There are two romances in the film. One, eked out very slowly in this nearly three-hour movie, revolves around the strange flier of that biplane. Burned beyond recognition, he has amnesia which only slowly recedes into fragments of memories that are rekindled by the notes of a song or as a passage from a book or a letter is read to him. Then we're into flashbacks which will resolve the man's mystery completely -- why he was on that plane, who his passenger was -- but not until the very end.
The other romance revolves around his nurse, Hana, who cares for him in a bombed-out monastery in Italy in the final days of 1944. Hana (Juliette Binoche), a Canadian nurse, has been damaged by the war, too. Her boyfriend has been killed. The men she has cared for often die in front of her. Her best friend is blasted to bits by a land mine.
But caring for "the English patient," for that is what he has been called for lack of positive identification, slowly brings her around to the land of the living. She even begins to be able to love again, falling for a Sikh from India named Kip (Naveen Andrews) who defuses land mines and unexploded bombs.
And though Hana begins to think of her patient, with his monstrous Phantom of the Opera scars, as a saint because of his magical effect on her, those thoughts are soon erased by the sudden arrival of a man who calls himself David Caravaggio (Willem Dafoe), though that's quickly established as being a phony alias. Caravaggio believes that he knows the real identity and not-so-brilliant past of Hana's patient. And he's determined to get to the bottom of the mystery.
Based on Michael Ondaatje's prize-winning if impressionistically elliptical novel, director Anthony Minghella has woven a film of war and identity and, most of all, romance.
It does take time to set all this up, however. Although there's a definite attraction between the Hungarian Count Laszlo de Almasy (Ralph Fiennes), who is who the burned pilot turns out to be, and the married Katharine Clifton (Kristin Scott Thomas), their affair is on simmer rather than sizzle.
The film's biggest failing is that, cast with brittle and circumspect British actors, all that passion is a little slow to percolate. Even when these elegant people are thrashing around in the midst of passion, they always manage to pronounce things properly. It defuses a little of the film's heat . . . at least until everything comes together toward the end in such a sentimental way that anyone who has ever been in love is sure to weep. See The English Patient with someone you love.
Fiennes, a man of little fire but great abruptness, may have been a strange choice for the title role. Yet there is a measure of dash to him -- especially when he's trying to keep his lover alive during a raging sandstorm. And he looks great in a tuxedo.

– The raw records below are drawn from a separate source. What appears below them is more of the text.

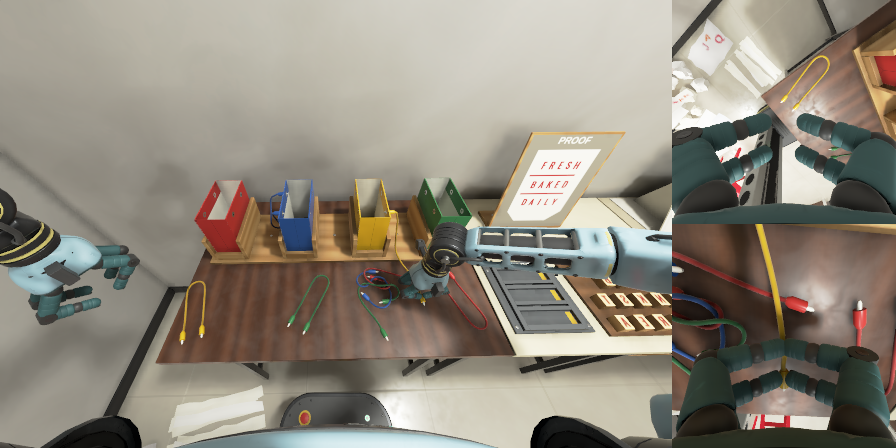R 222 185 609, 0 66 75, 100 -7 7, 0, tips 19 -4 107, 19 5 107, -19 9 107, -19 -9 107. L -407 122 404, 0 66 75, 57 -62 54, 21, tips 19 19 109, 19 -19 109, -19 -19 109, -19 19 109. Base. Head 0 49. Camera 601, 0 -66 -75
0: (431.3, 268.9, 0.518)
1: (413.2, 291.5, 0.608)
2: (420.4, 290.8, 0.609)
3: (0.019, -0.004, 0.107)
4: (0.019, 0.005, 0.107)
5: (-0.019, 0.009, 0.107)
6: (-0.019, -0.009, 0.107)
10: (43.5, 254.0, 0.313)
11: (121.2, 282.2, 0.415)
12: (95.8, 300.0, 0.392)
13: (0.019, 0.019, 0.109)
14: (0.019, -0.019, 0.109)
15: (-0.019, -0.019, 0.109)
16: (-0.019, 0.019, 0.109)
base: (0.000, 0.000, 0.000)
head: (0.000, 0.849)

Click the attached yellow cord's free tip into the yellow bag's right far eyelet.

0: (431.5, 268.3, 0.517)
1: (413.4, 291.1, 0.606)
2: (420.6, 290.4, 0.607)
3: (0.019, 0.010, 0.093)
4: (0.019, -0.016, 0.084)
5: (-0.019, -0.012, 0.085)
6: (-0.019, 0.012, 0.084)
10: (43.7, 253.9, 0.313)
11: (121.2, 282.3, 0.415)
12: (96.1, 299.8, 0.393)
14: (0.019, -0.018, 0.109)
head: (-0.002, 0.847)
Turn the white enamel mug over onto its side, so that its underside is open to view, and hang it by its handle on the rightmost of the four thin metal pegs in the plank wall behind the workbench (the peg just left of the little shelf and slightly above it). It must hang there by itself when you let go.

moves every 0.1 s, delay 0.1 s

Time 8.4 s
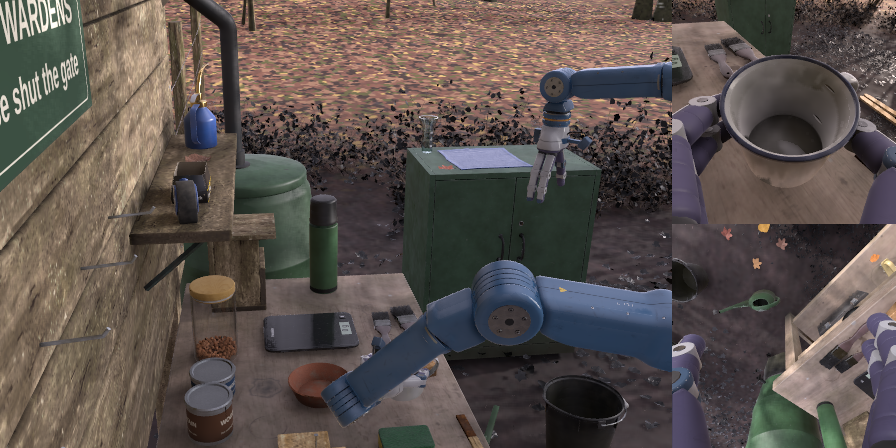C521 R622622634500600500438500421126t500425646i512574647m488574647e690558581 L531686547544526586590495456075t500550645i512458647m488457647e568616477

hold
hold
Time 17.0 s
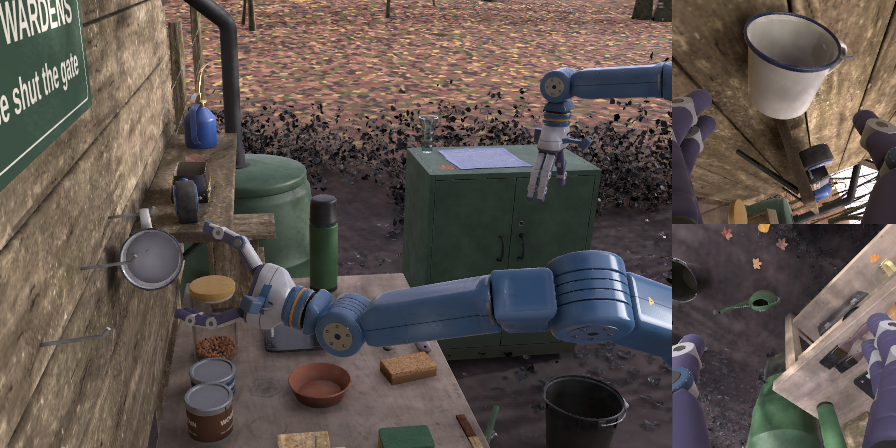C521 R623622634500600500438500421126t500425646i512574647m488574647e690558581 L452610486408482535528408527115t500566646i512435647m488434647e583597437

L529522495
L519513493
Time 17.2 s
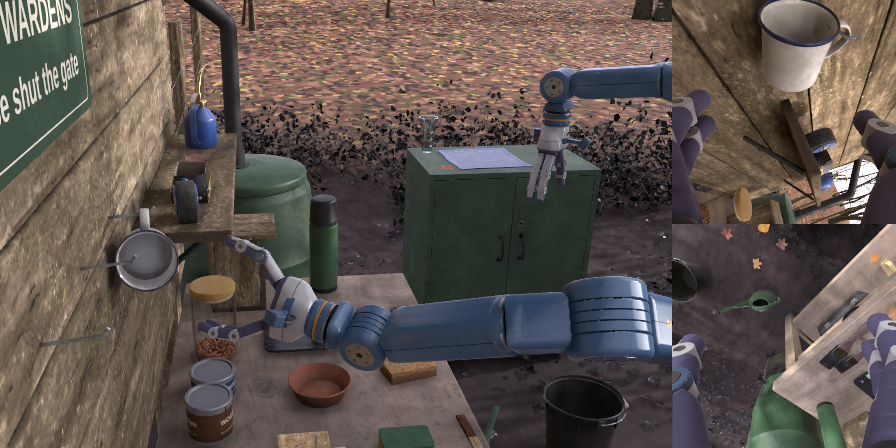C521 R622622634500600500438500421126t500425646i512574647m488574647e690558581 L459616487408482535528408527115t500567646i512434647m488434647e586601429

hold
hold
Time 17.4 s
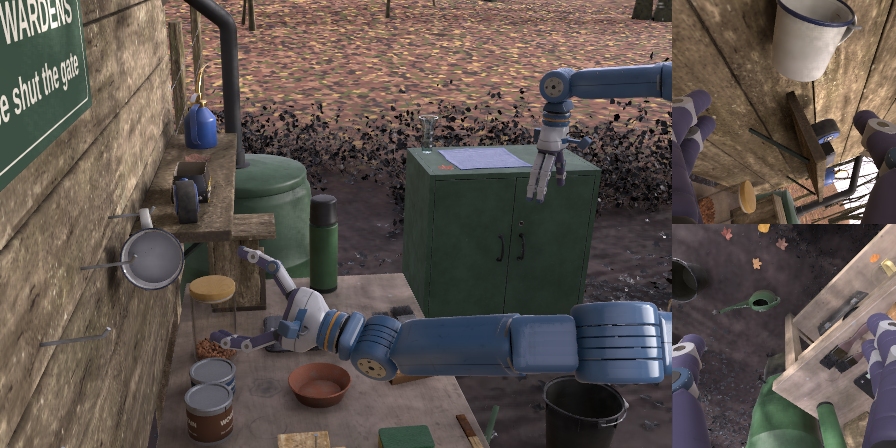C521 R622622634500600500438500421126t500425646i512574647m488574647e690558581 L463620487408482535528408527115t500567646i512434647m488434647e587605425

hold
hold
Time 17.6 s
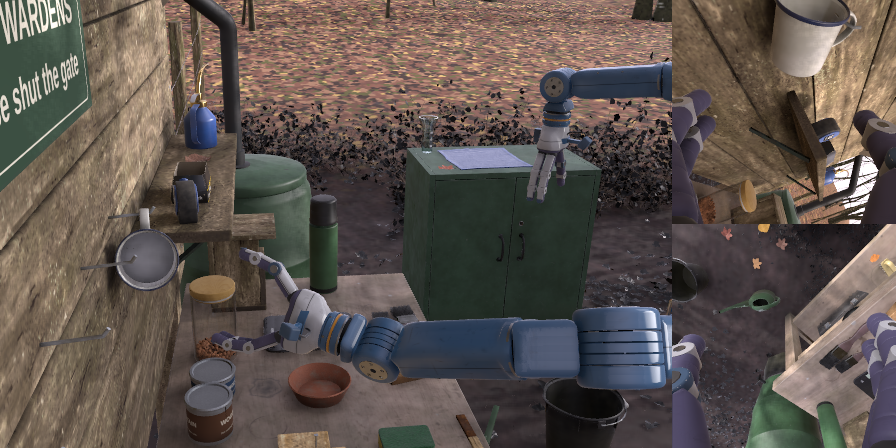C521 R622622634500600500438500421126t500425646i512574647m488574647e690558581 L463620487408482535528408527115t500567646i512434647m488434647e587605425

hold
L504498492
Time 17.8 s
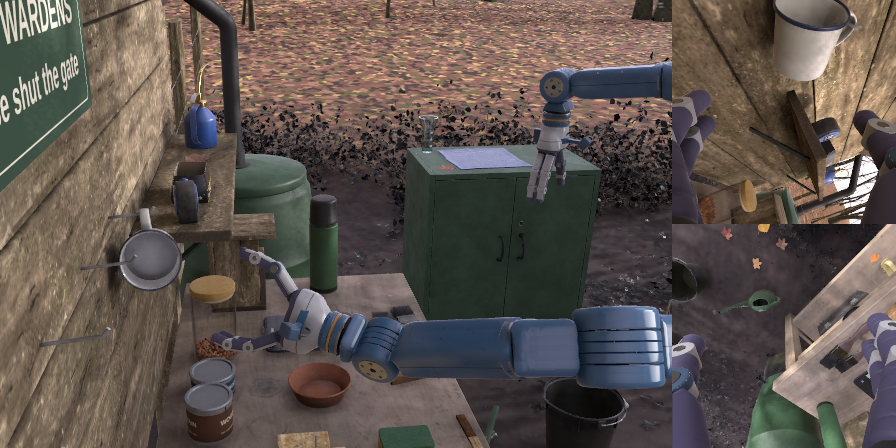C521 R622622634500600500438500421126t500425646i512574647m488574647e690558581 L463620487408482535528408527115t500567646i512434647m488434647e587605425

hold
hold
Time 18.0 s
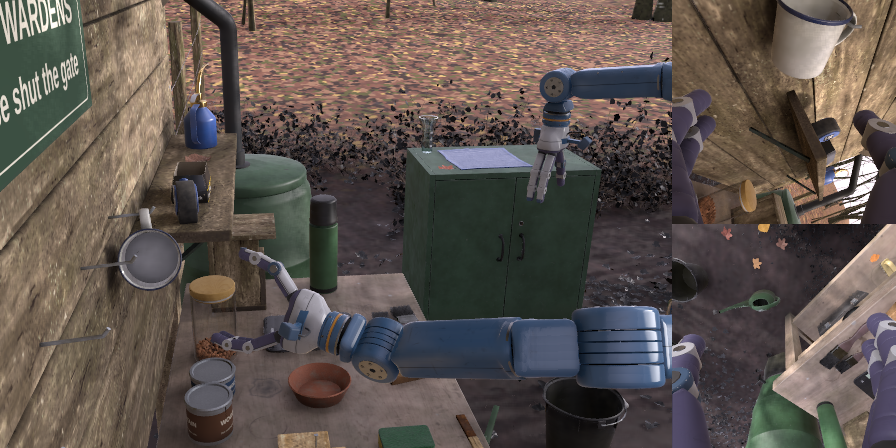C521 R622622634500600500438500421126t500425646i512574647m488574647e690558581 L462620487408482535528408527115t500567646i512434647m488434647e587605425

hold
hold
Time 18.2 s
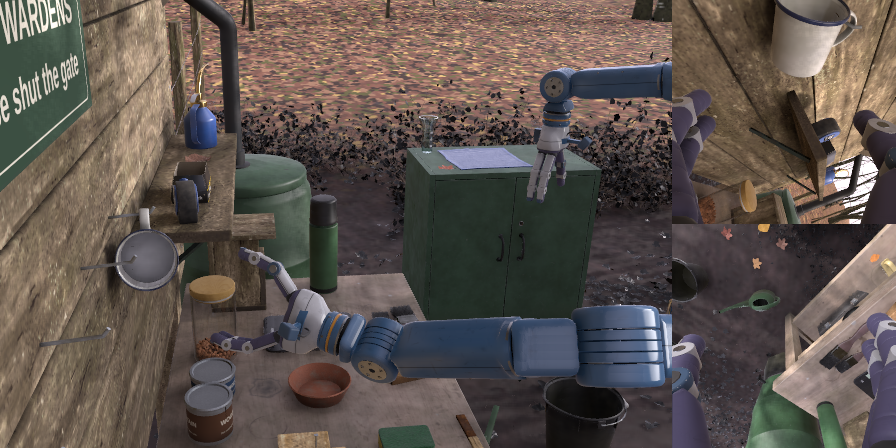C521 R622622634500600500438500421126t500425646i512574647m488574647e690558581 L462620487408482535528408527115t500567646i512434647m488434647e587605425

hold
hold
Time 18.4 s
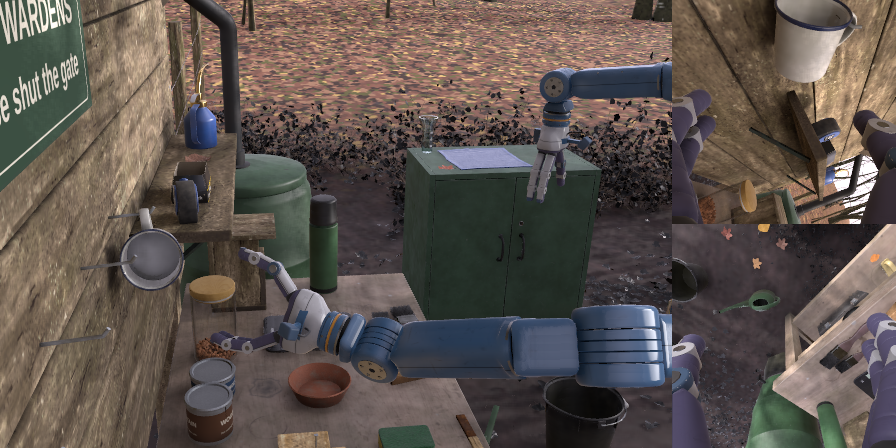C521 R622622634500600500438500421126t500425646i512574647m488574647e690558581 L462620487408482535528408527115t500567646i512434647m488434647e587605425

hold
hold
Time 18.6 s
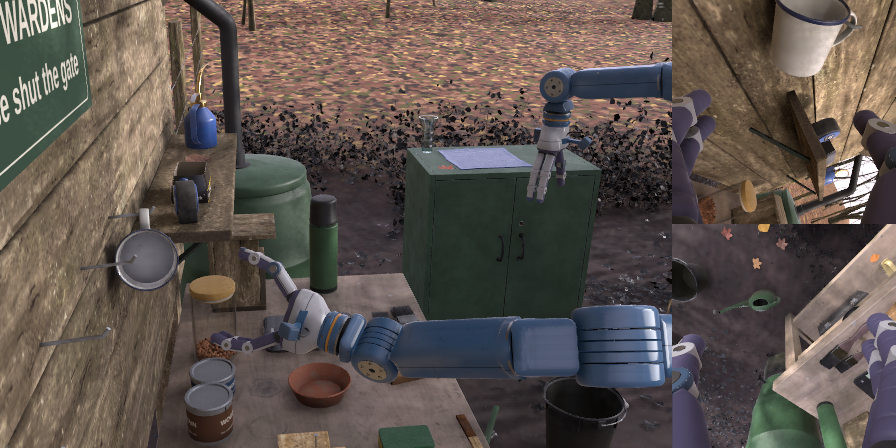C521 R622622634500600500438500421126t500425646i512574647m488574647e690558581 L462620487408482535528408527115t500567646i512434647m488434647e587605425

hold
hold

Scott Thomas looks radiant, too, even when naked in her bath. Minghella has shot her so that she positively glows. Yet there's always that slight reserve that, for nearly too long, detracts from the romance that's bubbling beneath the surface.
Binoche, on the other hand, is much earthier and freer to show emotions. Well, she's French, though playing a nurse from Montreal.
Hana's budding romance with Kip is sweetly portrayed. A moment when he hauls her to the top reaches of the monastery chapel to explore its frescoes is charming.
And so when she fears that one of his many dangerous missions is going to be his last -- defusing a very large bomb below a bridge as heavy tanks rumble across it -- her terrors terrify us. We've seen enough of these movies so that when someone has a premonition of danger, watch out!
Eventually, too, the film's mysteries unravel. We learn whether those whispers about the English patient actually being a spy who handed over top-secret desert maps to the Nazis are true . . . and in a surprising way.
In the end, it turns out that war is hell only so long as it's being fought. The English Patient's sense of healing and forgiveness is its strongest card.
Frustrating as it is to fathom at times, in the end it's a richly rewarding experience.